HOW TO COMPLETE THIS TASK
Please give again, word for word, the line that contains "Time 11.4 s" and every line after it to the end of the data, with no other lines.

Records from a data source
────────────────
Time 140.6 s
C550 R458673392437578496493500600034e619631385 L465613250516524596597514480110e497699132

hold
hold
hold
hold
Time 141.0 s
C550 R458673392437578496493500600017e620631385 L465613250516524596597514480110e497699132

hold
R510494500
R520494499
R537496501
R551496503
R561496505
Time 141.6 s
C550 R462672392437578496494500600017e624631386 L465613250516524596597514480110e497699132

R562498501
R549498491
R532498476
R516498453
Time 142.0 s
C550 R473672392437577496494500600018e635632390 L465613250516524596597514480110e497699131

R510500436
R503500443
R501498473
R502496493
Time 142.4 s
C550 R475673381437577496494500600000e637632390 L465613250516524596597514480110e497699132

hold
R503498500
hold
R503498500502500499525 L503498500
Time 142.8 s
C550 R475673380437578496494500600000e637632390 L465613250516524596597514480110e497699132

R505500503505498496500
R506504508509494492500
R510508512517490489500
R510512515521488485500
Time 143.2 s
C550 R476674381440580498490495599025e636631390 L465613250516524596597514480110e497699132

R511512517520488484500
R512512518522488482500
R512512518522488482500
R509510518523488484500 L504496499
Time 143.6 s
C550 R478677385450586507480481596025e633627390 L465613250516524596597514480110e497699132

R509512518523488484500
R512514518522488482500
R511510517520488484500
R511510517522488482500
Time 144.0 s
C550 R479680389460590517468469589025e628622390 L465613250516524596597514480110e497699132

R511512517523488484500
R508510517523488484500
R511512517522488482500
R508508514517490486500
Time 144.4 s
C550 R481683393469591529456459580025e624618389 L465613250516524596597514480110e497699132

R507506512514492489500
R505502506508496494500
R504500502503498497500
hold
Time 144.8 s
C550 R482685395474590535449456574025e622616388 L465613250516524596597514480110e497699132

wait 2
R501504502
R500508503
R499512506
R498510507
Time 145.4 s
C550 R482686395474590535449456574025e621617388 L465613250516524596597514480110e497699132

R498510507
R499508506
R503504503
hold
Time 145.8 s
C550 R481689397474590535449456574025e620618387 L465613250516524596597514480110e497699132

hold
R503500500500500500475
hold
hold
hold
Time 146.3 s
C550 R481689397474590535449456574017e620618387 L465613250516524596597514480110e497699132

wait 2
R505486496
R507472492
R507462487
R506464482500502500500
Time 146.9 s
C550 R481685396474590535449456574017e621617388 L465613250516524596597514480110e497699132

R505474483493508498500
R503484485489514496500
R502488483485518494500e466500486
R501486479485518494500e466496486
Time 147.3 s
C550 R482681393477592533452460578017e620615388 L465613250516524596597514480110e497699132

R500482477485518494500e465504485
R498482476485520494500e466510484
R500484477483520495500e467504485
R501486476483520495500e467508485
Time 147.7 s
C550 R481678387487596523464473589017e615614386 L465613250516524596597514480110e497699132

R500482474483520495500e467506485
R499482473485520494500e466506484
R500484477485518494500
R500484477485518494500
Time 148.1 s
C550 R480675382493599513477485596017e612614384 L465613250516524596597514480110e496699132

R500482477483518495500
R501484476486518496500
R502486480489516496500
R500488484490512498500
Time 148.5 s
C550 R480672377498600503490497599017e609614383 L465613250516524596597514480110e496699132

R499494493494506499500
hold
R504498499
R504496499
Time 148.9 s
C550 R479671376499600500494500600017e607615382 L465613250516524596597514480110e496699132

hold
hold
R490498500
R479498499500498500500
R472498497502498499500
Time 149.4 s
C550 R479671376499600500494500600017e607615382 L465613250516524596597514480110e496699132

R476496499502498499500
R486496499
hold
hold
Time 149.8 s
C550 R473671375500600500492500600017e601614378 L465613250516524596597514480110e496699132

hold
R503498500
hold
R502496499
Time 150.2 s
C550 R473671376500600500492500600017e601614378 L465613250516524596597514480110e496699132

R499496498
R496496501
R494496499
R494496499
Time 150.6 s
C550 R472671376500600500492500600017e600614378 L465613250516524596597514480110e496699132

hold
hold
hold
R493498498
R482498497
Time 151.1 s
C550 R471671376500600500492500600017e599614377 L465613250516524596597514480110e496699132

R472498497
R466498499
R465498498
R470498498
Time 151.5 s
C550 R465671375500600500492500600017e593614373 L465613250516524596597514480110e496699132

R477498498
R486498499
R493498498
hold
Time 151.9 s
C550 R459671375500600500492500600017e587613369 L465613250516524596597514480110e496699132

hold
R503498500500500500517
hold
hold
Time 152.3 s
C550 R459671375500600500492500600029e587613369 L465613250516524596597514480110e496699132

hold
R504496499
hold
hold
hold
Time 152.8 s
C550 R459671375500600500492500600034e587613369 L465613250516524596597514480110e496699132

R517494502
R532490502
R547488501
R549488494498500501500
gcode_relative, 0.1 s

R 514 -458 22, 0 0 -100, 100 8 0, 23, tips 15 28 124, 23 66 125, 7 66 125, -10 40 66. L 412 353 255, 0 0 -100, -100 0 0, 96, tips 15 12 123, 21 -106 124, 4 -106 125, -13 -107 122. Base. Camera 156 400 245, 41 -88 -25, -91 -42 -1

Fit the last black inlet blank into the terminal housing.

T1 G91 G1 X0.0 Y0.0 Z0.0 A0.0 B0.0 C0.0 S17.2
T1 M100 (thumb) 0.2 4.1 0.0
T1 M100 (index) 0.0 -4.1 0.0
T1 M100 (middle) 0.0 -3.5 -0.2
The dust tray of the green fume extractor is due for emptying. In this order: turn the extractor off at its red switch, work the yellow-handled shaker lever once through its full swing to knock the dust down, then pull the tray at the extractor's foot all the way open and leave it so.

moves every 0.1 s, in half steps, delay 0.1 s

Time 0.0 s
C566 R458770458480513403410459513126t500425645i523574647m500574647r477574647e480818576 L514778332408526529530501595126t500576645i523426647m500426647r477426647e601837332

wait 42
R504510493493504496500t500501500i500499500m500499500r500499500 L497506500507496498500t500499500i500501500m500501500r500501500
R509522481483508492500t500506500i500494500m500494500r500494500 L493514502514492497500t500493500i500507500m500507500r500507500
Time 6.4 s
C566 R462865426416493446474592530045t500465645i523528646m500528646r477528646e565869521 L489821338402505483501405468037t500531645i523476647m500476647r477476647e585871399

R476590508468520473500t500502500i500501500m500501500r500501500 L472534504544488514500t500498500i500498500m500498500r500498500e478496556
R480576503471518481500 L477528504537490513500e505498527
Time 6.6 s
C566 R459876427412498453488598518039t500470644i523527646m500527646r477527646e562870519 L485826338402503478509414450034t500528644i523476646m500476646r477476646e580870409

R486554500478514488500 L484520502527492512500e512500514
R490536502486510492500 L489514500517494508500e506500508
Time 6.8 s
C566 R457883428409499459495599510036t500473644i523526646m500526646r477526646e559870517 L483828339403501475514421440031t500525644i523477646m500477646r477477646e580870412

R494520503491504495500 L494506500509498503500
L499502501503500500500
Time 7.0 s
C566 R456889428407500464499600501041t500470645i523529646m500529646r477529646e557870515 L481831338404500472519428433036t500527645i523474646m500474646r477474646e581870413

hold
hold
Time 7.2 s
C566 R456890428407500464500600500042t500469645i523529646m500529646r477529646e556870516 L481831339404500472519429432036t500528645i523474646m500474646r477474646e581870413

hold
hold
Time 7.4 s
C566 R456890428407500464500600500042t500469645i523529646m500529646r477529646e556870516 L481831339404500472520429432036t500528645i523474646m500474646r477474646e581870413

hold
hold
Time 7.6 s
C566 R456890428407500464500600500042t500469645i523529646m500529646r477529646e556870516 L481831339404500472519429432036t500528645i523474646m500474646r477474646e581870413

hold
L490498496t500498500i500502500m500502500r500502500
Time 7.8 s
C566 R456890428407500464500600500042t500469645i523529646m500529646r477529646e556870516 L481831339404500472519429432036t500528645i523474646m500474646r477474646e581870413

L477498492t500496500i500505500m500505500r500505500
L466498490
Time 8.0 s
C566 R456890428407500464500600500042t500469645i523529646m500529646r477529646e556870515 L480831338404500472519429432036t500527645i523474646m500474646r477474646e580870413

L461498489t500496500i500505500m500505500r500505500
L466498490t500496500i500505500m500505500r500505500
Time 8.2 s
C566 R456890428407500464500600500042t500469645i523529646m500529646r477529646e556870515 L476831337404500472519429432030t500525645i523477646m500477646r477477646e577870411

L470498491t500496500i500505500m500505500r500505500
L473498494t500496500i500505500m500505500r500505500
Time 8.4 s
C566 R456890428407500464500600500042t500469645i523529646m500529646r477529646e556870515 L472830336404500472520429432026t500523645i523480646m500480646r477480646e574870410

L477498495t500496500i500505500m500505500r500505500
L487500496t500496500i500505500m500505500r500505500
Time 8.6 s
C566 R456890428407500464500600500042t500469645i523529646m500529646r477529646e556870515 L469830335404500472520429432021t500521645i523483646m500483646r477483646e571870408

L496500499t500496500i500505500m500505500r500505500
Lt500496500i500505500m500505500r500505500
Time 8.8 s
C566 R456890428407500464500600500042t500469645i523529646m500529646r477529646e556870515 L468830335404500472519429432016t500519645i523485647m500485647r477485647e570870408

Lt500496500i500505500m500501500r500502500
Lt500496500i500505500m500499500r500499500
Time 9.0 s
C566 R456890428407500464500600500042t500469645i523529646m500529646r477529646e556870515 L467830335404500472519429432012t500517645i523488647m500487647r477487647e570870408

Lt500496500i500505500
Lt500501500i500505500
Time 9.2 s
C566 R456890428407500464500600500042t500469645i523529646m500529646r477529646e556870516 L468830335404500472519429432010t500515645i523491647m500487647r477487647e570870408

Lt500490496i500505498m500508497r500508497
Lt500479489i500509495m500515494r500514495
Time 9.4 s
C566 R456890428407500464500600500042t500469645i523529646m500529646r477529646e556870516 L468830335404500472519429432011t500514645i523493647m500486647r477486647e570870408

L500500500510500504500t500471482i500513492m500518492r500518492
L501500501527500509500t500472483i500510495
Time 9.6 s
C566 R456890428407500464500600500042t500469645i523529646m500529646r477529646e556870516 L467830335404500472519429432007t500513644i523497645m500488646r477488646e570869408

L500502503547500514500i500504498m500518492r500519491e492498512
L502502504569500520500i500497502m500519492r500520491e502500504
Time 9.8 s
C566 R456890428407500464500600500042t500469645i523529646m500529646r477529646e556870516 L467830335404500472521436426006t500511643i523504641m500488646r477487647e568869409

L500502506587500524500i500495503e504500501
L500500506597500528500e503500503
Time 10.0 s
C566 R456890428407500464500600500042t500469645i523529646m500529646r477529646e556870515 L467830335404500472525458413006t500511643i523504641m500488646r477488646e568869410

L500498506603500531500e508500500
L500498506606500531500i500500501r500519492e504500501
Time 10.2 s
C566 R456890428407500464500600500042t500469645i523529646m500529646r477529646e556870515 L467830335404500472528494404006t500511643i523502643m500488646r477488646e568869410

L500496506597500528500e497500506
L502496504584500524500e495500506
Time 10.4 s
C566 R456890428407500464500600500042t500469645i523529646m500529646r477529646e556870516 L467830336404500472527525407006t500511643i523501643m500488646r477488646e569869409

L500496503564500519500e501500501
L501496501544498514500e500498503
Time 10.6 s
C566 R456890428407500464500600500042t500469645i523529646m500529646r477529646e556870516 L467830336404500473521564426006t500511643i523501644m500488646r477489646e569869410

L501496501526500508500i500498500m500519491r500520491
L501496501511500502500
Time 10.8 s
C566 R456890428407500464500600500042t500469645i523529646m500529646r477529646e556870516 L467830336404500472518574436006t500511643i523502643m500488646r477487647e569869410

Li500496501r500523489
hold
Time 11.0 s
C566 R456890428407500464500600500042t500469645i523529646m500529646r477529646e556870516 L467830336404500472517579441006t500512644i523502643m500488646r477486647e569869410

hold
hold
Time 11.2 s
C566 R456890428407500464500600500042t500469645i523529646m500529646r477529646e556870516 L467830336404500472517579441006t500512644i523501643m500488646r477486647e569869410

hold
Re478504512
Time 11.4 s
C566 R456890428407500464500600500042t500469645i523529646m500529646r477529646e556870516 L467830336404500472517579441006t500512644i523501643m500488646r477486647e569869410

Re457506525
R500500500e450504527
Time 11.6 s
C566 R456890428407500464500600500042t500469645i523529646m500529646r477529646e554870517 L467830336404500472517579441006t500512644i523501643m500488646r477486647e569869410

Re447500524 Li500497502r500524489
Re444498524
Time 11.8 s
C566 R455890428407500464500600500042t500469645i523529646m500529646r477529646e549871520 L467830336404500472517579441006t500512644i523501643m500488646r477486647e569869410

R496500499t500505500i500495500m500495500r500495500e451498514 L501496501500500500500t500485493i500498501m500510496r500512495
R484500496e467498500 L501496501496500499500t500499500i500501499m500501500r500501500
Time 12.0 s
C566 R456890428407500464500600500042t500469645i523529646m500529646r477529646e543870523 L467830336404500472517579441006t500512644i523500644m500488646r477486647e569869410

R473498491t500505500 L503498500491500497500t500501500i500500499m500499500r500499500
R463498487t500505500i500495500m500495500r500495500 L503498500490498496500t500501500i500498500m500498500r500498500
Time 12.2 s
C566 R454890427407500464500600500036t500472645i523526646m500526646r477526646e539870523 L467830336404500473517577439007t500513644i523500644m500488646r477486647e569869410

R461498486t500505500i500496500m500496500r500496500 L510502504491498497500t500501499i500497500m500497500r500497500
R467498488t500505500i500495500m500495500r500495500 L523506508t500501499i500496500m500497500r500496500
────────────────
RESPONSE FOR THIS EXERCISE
Time 11.4 s
C566 R456890428407500464500600500042t500469645i523529646m500529646r477529646e556870516 L467830336404500472517579441006t500512644i523501643m500488646r477486647e569869410

Re457506525
R500500500e450504527
Time 11.6 s
C566 R456890428407500464500600500042t500469645i523529646m500529646r477529646e554870517 L467830336404500472517579441006t500512644i523501643m500488646r477486647e569869410

Re447500524 Li500497502r500524489
Re444498524
Time 11.8 s
C566 R455890428407500464500600500042t500469645i523529646m500529646r477529646e549871520 L467830336404500472517579441006t500512644i523501643m500488646r477486647e569869410

R496500499t500505500i500495500m500495500r500495500e451498514 L501496501500500500500t500485493i500498501m500510496r500512495
R484500496e467498500 L501496501496500499500t500499500i500501499m500501500r500501500
Time 12.0 s
C566 R456890428407500464500600500042t500469645i523529646m500529646r477529646e543870523 L467830336404500472517579441006t500512644i523500644m500488646r477486647e569869410

R473498491t500505500 L503498500491500497500t500501500i500500499m500499500r500499500
R463498487t500505500i500495500m500495500r500495500 L503498500490498496500t500501500i500498500m500498500r500498500
Time 12.2 s
C566 R454890427407500464500600500036t500472645i523526646m500526646r477526646e539870523 L467830336404500473517577439007t500513644i523500644m500488646r477486647e569869410

R461498486t500505500i500496500m500496500r500496500 L510502504491498497500t500501499i500497500m500497500r500497500
R467498488t500505500i500495500m500495500r500495500 L523506508t500501499i500496500m500497500r500496500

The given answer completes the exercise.